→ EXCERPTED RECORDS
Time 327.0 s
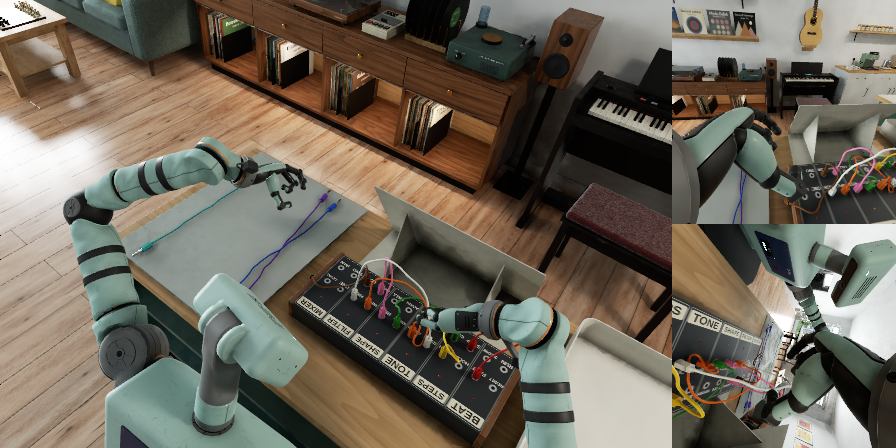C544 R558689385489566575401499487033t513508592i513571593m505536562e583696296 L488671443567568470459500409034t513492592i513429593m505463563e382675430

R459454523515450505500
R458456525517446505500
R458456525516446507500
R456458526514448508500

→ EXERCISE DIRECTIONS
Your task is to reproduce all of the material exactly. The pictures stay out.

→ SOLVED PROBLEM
Time 327.0 s
C544 R558689385489566575401499487033t513508592i513571593m505536562e583696296 L488671443567568470459500409034t513492592i513429593m505463563e382675430

R459454523515450505500
R458456525517446505500
R458456525516446507500
R456458526514448508500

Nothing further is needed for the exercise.